Edward looked at Hannah, who simply raised her eyebrows. She and Edward had once been on a team together at the beginning. She had seemed nice. Very smart, too, which explained her promotion. Unfortunately, Hannah was impossibly striking. He had been so desperately compelled by her face that he had instantly resolved never to look at her or show her any kind of attention. Everything would be much easier that way. It was troubling now to discover that Hannah ran his parents’ settlement. Was this how things were now? Had everything shifted again? It meant he’d have to see more of her and regularly be reminded that she would never be his. She would never kiss him or get undressed for him or relieve his needs before work or stop trying to look pretty for him, which was the part he liked best, at least when he played out futures with women he’d never speak to. When someone like Hannah, not that there’d ever been someone like Hannah, let herself go and showed up on the couch after dinner in sweatpants and a long, chewed-up sweater. It was unbearable.

Edward knew that he shouldn’t do this, but Hannah would have to understand. He broke character and pleaded with her.

“There’s nowhere else to go. Can you please take them? Please? Is someone really going to come by later and match each person to a name on your list?”

She hardened her face. She wasn’t going to drop the act, and she seemed disgusted with Edward for having done so himself.

“Did they get a phone call?” she asked. Even this question seemed beneath her.

He started to answer, figuring he could lie, when his father blurted out that their phone was broken. How could you get a phone call with a broken phone?

“I assumed they did,” he confided to Hannah. “That’s the truth. Why wouldn’t they get a call? Look, their neighbors are here. People from the same building. Why would my parents have been left out?”

At this last question she looked at him flatly. Why indeed.

“They’re not supposed to be here,” Hannah said. “You shouldn’t have brought them. You might consider…” She seemed reluctant to say what she was thinking. “At this point you’ve made a serious mistake and you need to decide how to fix it with minimal impact on the community.”

She glanced pitilessly at his parents, then muttered, “I know what I would do.”

Edward figured that he knew what she would do, too.

He leaned in so he could speak into her ear. “Are you carrying?” he whispered. “Because if you are, and I could borrow it, I could kill them right here, and it would be a lesson for everyone.”

She was stone-faced. That wasn’t funny. “There are people behind you. I have a protocol to run.”

Don’t we all, Edward thought. But his protocol, to keep his parents safe, could not be achieved here.

“Okay, well, thanks for your help,” he said, sneering. “Good teamwork. Way to go.”

She kept her cool. “So you want me to make a mistake, arguably a bigger one, because you did? Let’s say your mistake was an accident, which possibly it was, although I can’t say. I’m guessing you’re not an imbecile, although this is only a guess. You want me to consciously break the rules. You want your error, a stupid error, if you ask me, to beget other errors so we’re both somehow to blame, even though I do not know you and have no responsibility for you? How does that do you a favor? How does that help you? At this point you need to fall on your sword. I don’t understand what’s so hard about that.”

Why was it so much worse to be shamed by an attractive person? Somehow he felt he could handle this critique from anyone else in the world.

Just then the lights switched on in the gymnasium and a hush fell. Frederick, leader of the readiness workshop, walked in with his wireless microphone. Everyone watched him. He stood at center court, tucked the microphone under his arm, and started to clap methodically, as if he were killing something between his hands. Soon everyone was applauding, moving in close to hear what Frederick would say. The drill, apparently, was over.

He thumped his mic, said Hello, Hello, and everyone fell silent. He was such a cock, Edward thought.
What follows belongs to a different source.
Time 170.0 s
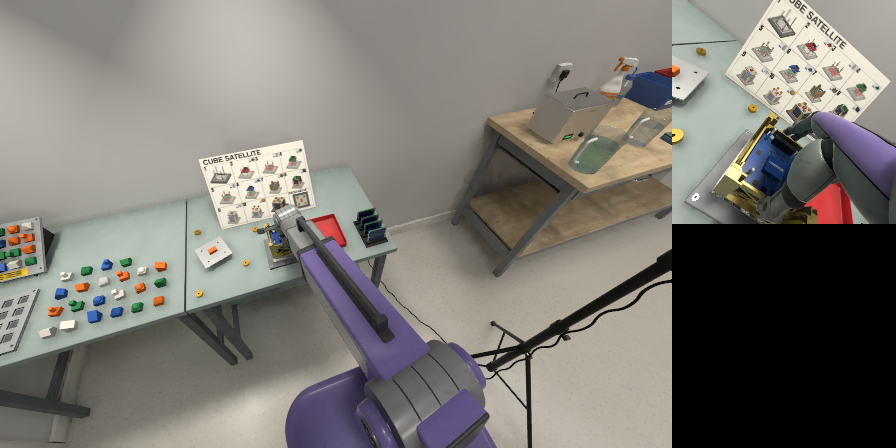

An impossible cock.

“So,” he said, in his quick, high voice. “Fair work tonight. Not terrible. We made okay time. Maybe we’re a half hour slow, and I don’t need to tell you what that means.”

“Boom!” someone yelled from the crowd, to an eruption of laughter.

“Boom is right,” replied Frederick. “But it’s not funny.”

The laughter stopped.

“We would have lost people. A certainty. I would have faced a decision, a certainty, even as some of you drove up in your cars. Some of you wouldn’t have made it. You’d have watched us leave and, believe me, you would not have been permitted to follow. I won’t spell that out. You’d be alone now and it would be getting colder. You’d wonder how much gas remained. You’d wonder about the power grid, the water supply, the food supply. You’d determine, correctly, that you know nothing about these things. Nothing. You’d need a leader. Or would you? Maybe you could decide things as a group. You’d start to quarrel. You’d divide. It would get colder. This is supposed to be the easy leg. We didn’t even do the highway drill tonight. Do you know how much time we’ll lose on the highway?”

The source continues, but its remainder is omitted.